Saturday, August 28, 2010

I love winning!

Whenever I work with my manager Devin, we always play a game. I love it. Especially when I win.

I won a few weeks ago. Devin promised me a prize for winning. I forgot about it until Devin said: "Rach, I'm so sorry I haven't given you your prize yet. I have something in mind but I can't decide if you'll like it."
Today at work I was so busy helping customers that I didn't notice Devin and her husband come in. One of my co-workers said: "Rach have you been in the back yet?" 'Not recently. Why?' "You should go back there." So I walked into the stock room. And there they were.

My prizes for winning the game.

Dev bought me TWO BETTA FISHES!!



The white one on the left is named: Wilhelm
The purple one on the right is named: Frans-Josef

The reason why I got TWO fishes is because Dev had never seen a white Betta fish before and wanted to pick that one. But her husband liked the purple one. So they got me BOTH!

I love winning!

Tuesday, August 24, 2010

I need to get a life...

Sometime after 3am Tuesday morning, Keri and I finally decided to get some sleep (love you Keri!!).
10am my alarm goes off
10:45am I call my store hoping that they won't need me till 1:30: Do you need me at noon?
Of course they do.
Not 10 minutes later I get a text from the new kid at work: Hey Doty, could you still cover my shift today?
This would involve me staying till the store closes. Sure why not? I can totally handle a 10 hour day.
After telling the new kid that I can cover his shift and not to worry about it, I remember that I am already pushing 40 hours this week with floorset...and that's BEFORE you add the extra hours of me taking his shift. Poop. Now what do I do?
10-15 minutes later the doorbell rings. I answer with my hair half straightened, wearing the shirt I planned to wear to work and basketball shorts. I open the door to see a man standing there. "I'm here to clean your carpet." He sees the confused look on my face. "She didn't tell you?"
Of course she didn't.
Seriously? I have to leave for work in like 15 minutes. I'm half dressed and my hair is halfway finished. AND I have to figure out what to do about getting this kids shift covered. But am I going to say NO to my carpet getting professionally cleaned?
HECK NO!
He tells me just to get my personal items off the ground and he would take care of the rest. So I frantically pile all my stuff that was on the floor onto my bed so this man can clean my carpet.
I rush to finish getting ready for work and book it out the door. On my way out he hollers: "Do you want me to the lock the door behind me?" YES PLEASE!
Work. What do I do? I can't be at 40 hours - they need my help at floorset! Manager calls new kid - Sorry new kid, you HAVE to come in today.
Yay for me! No 10 hour shift!
Other manager comes in. He sees everything that needs to get done TODAY. Panics. Doty can you stay and close tonight? PLEASE I need you!
Can't.
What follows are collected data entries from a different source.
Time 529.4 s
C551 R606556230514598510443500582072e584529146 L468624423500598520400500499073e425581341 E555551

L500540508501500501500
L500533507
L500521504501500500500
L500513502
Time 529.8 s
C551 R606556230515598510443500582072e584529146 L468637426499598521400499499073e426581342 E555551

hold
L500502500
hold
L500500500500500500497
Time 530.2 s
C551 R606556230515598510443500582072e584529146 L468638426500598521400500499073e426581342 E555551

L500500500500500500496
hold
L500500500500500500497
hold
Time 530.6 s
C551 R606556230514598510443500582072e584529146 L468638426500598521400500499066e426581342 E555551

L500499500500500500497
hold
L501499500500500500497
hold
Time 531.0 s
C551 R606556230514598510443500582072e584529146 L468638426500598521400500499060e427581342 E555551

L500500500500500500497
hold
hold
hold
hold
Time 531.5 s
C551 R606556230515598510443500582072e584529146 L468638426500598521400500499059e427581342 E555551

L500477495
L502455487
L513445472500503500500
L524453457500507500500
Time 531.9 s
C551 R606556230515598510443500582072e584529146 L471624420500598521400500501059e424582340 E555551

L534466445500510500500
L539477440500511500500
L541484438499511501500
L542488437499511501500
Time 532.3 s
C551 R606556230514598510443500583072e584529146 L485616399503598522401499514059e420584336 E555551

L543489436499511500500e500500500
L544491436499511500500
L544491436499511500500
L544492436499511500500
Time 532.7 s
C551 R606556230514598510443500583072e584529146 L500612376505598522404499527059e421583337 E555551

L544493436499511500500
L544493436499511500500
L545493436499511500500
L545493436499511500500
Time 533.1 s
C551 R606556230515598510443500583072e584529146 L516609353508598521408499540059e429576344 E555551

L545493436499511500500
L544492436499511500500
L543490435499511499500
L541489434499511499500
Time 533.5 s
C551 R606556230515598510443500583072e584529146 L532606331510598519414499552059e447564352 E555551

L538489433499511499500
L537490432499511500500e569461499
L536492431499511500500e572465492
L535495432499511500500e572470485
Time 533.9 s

Pushing 40 hours.
Paniced manager rearranges my schedule so I can stay and close.
9 1/2 hours later...
I finally make it back to my apartment sometime after 10pm. I open the door to see my big couch and the coffee table in the kitchen blocking the refridgerator. I forgot the carpet got cleaned this morning.
The carpet is still wet. The couch and coffee table are still in the kitchen.
I'm too tired to care.
It's now after midnight. I'm still not in bed.

I need to get a life.

Those aren't balls....

HOW TO MAKE CAKE BALLS
- bake cake according to the back of the cake mix box
- as soon as cake comes out of the oven, put it in a bowl
- mix entire can of frosting in bowl with cake (while cake is still hot)
- make the cake/frosting creation into BALLS
- put cake/frosting BALLS into freezer
- melt chocolate
- dip frozen cake/frosting BALLS in melted chocolate
- refridgerate
- eat

HOW TO MAKE CAKE BLOBS
- bake cake according to the back of the cake mix box
- as soon as cake comes out of the oven, put it in a bowl
- mix entire can of frosting in bowl with cake (while cake is still hot)
- make the cake/frosting creation into ATTEMPTED BALLS...which become BLOBS
- put cake/frosting BLOBS into freezer
- melt chocolate
- dip frozen cake/frosting BLOBS in melted chocolate
- refridgerate
- eat
- do not show cake BLOBS to girl who told you about cake BALLS

NOTE: When you attempt to make something that someone has perfected, that person will have to show you that your version is wrong and what it's really suppose to look like.

STORY:
Roommate's friend tells her how to make cake balls
Roommate tells me how to make cake balls
I make cake BLOBS
Roommate's friend sees cake BLOBS
Roommate's friend asks: what are those?
Roommate says: cake balls
Roommate's friend says: those aren't balls
Few days later roommate's friend stops by with a plate of cake BALLS
I see plate of cake BALLS....and remember my plate of cake BLOBS
I get offended

Cake BLOBS taste better anyway....because I made them

Monday, August 23, 2010

Fairytale

I've listened to this song by Sara Bareilles hundreds of times but for some reason today it really made an impression on me and I can't stop listening to it! Here are the lyrics:

Cinderella's on her bedroom floor ~ She's got a crush on the guy at the liquor store ~ 'Cause Mr. Charming don't come home anymore ~ And she forgets why she came here

Sleeping Beauty's in a foul mood for shame she says ~ None for you dear prince, I'm tired today ~ I'd rather sleep my whole life away than have you keep me from dreaming

'Cause I don't care for your fairytales ~ You're so worried about the maiden though you know ~ She's only waiting on the next best thing

Snow White is doing dishes again ~ 'Cause what else can you do with seven itty-bitty men? ~ Sends them to bed and she calls up a friend says ~ Will you meet me at midnight?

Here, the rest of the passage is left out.